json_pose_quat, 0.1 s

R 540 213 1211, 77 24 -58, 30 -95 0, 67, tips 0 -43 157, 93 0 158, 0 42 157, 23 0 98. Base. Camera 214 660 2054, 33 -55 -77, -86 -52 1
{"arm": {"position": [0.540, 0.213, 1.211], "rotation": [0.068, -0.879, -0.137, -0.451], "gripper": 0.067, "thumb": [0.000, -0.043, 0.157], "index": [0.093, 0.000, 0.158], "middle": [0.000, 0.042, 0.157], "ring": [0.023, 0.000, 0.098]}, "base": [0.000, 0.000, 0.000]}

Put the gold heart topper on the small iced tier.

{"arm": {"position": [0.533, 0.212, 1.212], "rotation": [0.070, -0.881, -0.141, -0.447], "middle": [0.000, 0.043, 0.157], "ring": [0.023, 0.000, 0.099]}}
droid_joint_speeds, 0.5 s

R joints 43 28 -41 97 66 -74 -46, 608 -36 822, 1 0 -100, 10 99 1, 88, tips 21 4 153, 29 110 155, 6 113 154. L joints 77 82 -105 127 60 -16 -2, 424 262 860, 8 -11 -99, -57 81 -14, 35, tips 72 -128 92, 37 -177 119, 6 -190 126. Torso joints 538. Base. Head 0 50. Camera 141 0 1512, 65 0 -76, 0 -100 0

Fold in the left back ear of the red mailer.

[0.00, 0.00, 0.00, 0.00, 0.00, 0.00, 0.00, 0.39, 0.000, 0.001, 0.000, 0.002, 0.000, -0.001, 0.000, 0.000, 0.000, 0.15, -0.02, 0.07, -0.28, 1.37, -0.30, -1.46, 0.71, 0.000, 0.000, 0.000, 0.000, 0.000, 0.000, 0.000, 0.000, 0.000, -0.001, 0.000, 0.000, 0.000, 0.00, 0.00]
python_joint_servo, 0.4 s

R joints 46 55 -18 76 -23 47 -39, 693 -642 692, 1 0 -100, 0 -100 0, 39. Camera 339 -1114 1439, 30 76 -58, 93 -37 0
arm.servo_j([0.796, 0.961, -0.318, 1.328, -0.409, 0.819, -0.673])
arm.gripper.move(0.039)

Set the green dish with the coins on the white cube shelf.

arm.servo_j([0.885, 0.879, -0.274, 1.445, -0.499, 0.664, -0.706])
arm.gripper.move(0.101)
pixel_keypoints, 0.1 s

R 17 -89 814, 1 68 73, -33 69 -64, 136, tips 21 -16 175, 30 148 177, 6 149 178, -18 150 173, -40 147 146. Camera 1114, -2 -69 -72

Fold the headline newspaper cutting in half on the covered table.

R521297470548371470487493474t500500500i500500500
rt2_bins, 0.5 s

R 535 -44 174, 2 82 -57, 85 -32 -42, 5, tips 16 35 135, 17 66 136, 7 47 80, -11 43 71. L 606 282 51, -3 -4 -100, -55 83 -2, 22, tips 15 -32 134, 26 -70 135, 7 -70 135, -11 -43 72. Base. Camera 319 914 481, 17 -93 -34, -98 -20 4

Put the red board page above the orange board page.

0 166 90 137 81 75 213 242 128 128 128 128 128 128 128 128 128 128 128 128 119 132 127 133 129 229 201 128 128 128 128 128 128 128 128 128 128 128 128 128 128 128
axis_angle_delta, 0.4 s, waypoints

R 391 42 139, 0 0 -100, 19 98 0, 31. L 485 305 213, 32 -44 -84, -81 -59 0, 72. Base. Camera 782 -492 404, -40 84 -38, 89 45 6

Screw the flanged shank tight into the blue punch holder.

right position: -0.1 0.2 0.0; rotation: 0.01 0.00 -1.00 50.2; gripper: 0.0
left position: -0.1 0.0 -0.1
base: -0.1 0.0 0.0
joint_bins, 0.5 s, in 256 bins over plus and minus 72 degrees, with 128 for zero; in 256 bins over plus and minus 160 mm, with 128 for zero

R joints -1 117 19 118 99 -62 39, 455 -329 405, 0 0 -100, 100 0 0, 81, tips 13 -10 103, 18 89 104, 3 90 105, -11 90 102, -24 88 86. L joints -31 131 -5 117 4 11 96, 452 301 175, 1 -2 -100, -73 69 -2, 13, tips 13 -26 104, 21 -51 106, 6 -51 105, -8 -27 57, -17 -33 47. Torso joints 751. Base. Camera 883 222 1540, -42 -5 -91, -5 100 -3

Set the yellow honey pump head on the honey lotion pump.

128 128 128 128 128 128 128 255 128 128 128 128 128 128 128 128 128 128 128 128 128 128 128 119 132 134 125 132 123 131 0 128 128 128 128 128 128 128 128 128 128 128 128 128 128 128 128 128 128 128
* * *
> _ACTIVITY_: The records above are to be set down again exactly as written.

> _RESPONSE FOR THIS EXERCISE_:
json_pose_quat, 0.1 s

R 540 213 1211, 77 24 -58, 30 -95 0, 67, tips 0 -43 157, 93 0 158, 0 42 157, 23 0 98. Base. Camera 214 660 2054, 33 -55 -77, -86 -52 1
{"arm": {"position": [0.540, 0.213, 1.211], "rotation": [0.068, -0.879, -0.137, -0.451], "gripper": 0.067, "thumb": [0.000, -0.043, 0.157], "index": [0.093, 0.000, 0.158], "middle": [0.000, 0.042, 0.157], "ring": [0.023, 0.000, 0.098]}, "base": [0.000, 0.000, 0.000]}

Put the gold heart topper on the small iced tier.

{"arm": {"position": [0.533, 0.212, 1.212], "rotation": [0.070, -0.881, -0.141, -0.447], "middle": [0.000, 0.043, 0.157], "ring": [0.023, 0.000, 0.099]}}
droid_joint_speeds, 0.5 s

R joints 43 28 -41 97 66 -74 -46, 608 -36 822, 1 0 -100, 10 99 1, 88, tips 21 4 153, 29 110 155, 6 113 154. L joints 77 82 -105 127 60 -16 -2, 424 262 860, 8 -11 -99, -57 81 -14, 35, tips 72 -128 92, 37 -177 119, 6 -190 126. Torso joints 538. Base. Head 0 50. Camera 141 0 1512, 65 0 -76, 0 -100 0

Fold in the left back ear of the red mailer.

[0.00, 0.00, 0.00, 0.00, 0.00, 0.00, 0.00, 0.39, 0.000, 0.001, 0.000, 0.002, 0.000, -0.001, 0.000, 0.000, 0.000, 0.15, -0.02, 0.07, -0.28, 1.37, -0.30, -1.46, 0.71, 0.000, 0.000, 0.000, 0.000, 0.000, 0.000, 0.000, 0.000, 0.000, -0.001, 0.000, 0.000, 0.000, 0.00, 0.00]
python_joint_servo, 0.4 s

R joints 46 55 -18 76 -23 47 -39, 693 -642 692, 1 0 -100, 0 -100 0, 39. Camera 339 -1114 1439, 30 76 -58, 93 -37 0
arm.servo_j([0.796, 0.961, -0.318, 1.328, -0.409, 0.819, -0.673])
arm.gripper.move(0.039)

Set the green dish with the coins on the white cube shelf.

arm.servo_j([0.885, 0.879, -0.274, 1.445, -0.499, 0.664, -0.706])
arm.gripper.move(0.101)
pixel_keypoints, 0.1 s

R 17 -89 814, 1 68 73, -33 69 -64, 136, tips 21 -16 175, 30 148 177, 6 149 178, -18 150 173, -40 147 146. Camera 1114, -2 -69 -72

Fold the headline newspaper cutting in half on the covered table.

R521297470548371470487493474t500500500i500500500
rt2_bins, 0.5 s

R 535 -44 174, 2 82 -57, 85 -32 -42, 5, tips 16 35 135, 17 66 136, 7 47 80, -11 43 71. L 606 282 51, -3 -4 -100, -55 83 -2, 22, tips 15 -32 134, 26 -70 135, 7 -70 135, -11 -43 72. Base. Camera 319 914 481, 17 -93 -34, -98 -20 4

Put the red board page above the orange board page.

0 166 90 137 81 75 213 242 128 128 128 128 128 128 128 128 128 128 128 128 119 132 127 133 129 229 201 128 128 128 128 128 128 128 128 128 128 128 128 128 128 128
axis_angle_delta, 0.4 s, waypoints

R 391 42 139, 0 0 -100, 19 98 0, 31. L 485 305 213, 32 -44 -84, -81 -59 0, 72. Base. Camera 782 -492 404, -40 84 -38, 89 45 6

Screw the flanged shank tight into the blue punch holder.

right position: -0.1 0.2 0.0; rotation: 0.01 0.00 -1.00 50.2; gripper: 0.0
left position: -0.1 0.0 -0.1
base: -0.1 0.0 0.0
joint_bins, 0.5 s, in 256 bins over plus and minus 72 degrees, with 128 for zero; in 256 bins over plus and minus 160 mm, with 128 for zero

R joints -1 117 19 118 99 -62 39, 455 -329 405, 0 0 -100, 100 0 0, 81, tips 13 -10 103, 18 89 104, 3 90 105, -11 90 102, -24 88 86. L joints -31 131 -5 117 4 11 96, 452 301 175, 1 -2 -100, -73 69 -2, 13, tips 13 -26 104, 21 -51 106, 6 -51 105, -8 -27 57, -17 -33 47. Torso joints 751. Base. Camera 883 222 1540, -42 -5 -91, -5 100 -3

Set the yellow honey pump head on the honey lotion pump.

128 128 128 128 128 128 128 255 128 128 128 128 128 128 128 128 128 128 128 128 128 128 128 119 132 134 125 132 123 131 0 128 128 128 128 128 128 128 128 128 128 128 128 128 128 128 128 128 128 128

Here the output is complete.